“Geçtiğin bunca deneyden sonra öyle bilgeleştin ki,
Artık elbet biliyorsundur ne anlama geldiğini”*

Yola çıkarak özgürleşmek Gandi ile başlamamıştı, Kılıçdaroğlu ile de bitmeyecek. Kadim zamanlardan bu yana yolculuk, insanı değiştiren, ona yıkıp kendini yeniden inşa etme imkânını veren eylem. Ki biz o yüzden bu ülkede yolcu olmayı seçtik.

Bir menzile doğru yola düşen her insan iç içe geçmiş birden fazla yolculuğa da çıkar kendi tarihinde. Bir düşünün yolculuklarınızı, en basit en kısa yolculuklarınızda, birkaç günlük tatillerde bile öyle olduğunu hatırlayacaksınız.

İnsan evinden başka bir yere doğru yola çıktığında yol boyunca geçmişi düşünür; eve dönerken de geleceği.

Yolculuk boyunca her adımda önüne çıkan her ‘yeni’yi merakla gözlerken, geçmişi de hatırladığını ayrımsar. Yuvadan uzaklaşan, yuvada geçirdiği zamanın ruhunda yeniden aktığına tanık olur. Ne olmuştu? Yola çıkana kadar olan hayat nasıl olup da tam da bu ana getirmişti onu? Neden şimdi yuvadan uzaklaşıyor ve gideceği yere heybesinde ne taşıyor?
Bir hesaplaşmadır yolculuk. Yanına aldıklarının bazıları yol boyunca süren geçmiş sorgulamasıyla değersizleşirken, heybenin içine öylesine ya da farkına varmadan tıkıştırılan başka şeyler aksine çok daha anlamlı hale gelir. Tıpkı geçmiş gibi. Yol boyunca geçmişin ırmağı içinden aktıkça, o zamana kadar önemsediklerinin ne denli değersiz olduğunu, hiç değer vermediklerinin ise belki de onu inşa eden asıl tuğlalar olduğunu görmeye başlar insan. Bu yıkım yapım dinamiğini belirleyen yola eşlik edenler olduğu kadar, yolda karşılaştıkları ve yolda katılanlardır.
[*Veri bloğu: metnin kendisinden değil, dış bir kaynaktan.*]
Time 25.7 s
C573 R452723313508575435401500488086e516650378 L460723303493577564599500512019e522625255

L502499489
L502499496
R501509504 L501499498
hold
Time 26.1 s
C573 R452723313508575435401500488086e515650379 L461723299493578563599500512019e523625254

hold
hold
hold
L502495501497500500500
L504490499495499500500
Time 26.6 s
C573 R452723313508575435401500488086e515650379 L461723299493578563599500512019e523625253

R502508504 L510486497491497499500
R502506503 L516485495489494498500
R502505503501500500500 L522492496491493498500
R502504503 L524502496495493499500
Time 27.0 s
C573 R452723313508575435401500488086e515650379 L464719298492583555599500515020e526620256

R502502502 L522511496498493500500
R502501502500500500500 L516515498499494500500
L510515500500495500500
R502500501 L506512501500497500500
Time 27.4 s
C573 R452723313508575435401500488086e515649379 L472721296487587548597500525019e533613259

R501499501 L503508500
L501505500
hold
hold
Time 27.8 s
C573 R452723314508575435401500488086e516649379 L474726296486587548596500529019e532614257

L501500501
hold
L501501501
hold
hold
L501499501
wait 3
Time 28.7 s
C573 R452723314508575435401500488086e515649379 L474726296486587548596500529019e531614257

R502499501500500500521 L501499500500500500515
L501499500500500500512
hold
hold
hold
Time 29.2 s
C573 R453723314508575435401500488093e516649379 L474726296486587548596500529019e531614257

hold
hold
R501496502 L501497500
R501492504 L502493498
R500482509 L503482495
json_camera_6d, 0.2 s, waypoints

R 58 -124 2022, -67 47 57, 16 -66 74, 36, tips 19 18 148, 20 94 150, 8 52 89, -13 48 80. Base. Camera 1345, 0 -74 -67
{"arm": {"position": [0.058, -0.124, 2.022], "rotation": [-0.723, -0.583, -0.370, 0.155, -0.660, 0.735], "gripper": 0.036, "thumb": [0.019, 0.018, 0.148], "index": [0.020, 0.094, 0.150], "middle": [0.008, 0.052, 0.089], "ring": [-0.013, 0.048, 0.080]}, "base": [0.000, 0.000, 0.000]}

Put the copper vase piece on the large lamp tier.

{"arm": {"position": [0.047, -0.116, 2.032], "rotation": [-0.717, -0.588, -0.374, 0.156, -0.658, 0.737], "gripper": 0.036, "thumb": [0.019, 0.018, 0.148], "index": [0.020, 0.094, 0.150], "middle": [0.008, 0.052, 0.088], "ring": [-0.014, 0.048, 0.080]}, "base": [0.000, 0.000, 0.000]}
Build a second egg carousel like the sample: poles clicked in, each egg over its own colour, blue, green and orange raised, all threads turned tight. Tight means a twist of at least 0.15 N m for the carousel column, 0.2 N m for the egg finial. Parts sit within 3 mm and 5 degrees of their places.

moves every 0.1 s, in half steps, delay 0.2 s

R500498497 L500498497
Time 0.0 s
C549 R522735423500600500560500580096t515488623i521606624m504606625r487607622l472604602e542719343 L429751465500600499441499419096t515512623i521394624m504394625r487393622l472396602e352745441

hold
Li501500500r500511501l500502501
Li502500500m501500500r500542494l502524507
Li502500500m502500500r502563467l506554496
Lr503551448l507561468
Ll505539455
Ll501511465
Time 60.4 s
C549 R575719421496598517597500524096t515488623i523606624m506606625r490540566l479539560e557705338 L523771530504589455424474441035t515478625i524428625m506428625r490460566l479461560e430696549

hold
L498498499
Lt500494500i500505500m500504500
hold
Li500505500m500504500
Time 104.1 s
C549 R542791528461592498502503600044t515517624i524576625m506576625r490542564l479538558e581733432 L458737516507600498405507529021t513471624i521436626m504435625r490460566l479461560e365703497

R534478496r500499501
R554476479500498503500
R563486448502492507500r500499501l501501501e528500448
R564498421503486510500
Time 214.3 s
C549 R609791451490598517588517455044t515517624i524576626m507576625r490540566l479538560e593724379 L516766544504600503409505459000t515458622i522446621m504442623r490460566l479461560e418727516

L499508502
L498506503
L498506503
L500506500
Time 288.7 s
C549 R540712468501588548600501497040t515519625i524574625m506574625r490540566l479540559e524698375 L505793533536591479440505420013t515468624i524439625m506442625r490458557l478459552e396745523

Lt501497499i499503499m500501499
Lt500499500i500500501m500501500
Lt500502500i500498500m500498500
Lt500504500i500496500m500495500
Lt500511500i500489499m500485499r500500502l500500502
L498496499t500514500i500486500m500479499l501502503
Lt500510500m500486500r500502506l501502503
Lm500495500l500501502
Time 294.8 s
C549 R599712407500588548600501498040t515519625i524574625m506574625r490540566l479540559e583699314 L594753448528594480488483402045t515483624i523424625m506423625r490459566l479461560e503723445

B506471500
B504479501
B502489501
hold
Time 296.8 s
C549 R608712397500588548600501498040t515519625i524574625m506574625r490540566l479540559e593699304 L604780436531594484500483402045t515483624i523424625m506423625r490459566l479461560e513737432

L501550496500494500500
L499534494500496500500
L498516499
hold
Bu yüzden bir kere yola çıkan ne vardığı yerde ne de geri dönüşünde yola çıkmadan önceki kişi olamaz. Aynı şekilde ne vardığı menzil yola çıkarken bildiği yerdir ne de döneceği yuva.

Kılıçdaroğlu’nun ‘Büyük Adalet Yürüyüşü’ daha yolculuk sürerken Türkiye siyasal tarihinin en çarpıcı olaylarından biri oldu. Kendini çok diye yutturanın ne kadar az ve vasıfsız; kendini az, yalnız ve umarsız hissedenin ise ne kadar çok, ne kadar renkli, ne kadar donanımlı, ahlaklı, eşitlikçi ve özgürlük sevdalısı olduğu ortaya çıkıverdi.

Yürüyüşün Ankara’dan İstanbul’a doğru olması, onu, başlı başına tarihsel göndermelere açık bir hareket haline getirdi. Cumhuriyetin kuruluşunu sağlayan yolculuk tam ters yönde olmuştu.

Adalet Yürüyüşü yola çıkma nedeninin ötesine geçti. Ne çok ve ne iyi, ne güzel insanların bu yolculuğu beklediğini ve yürüyüşün yığınlarda bir umudu yeşerttiğini Kılıçdaroğlu’nun görmemiş olması imkânsız. Şimdi yola çıkmadan önce olduğundan çok daha büyük bir sorumluluk yüklenmiş durumda. Ona eşlik eden on binlere, onu Maltepe’de karşılayan yüz binlere ve yürüyüşünü seyreden milyonlara karşı bir sorumluluk.

Şimdi Kılıçdaroğlu için mesele yola çıkarken taşıdığı korkularını aşıp aşmadığı. Çünkü bütün büyük yolculuklara çıkanlar korkularıyla da hesaplaşırlar. Demem o ki Kemal Kılıçdaroğlu’nun yolculuğu asıl şimdi başlıyor.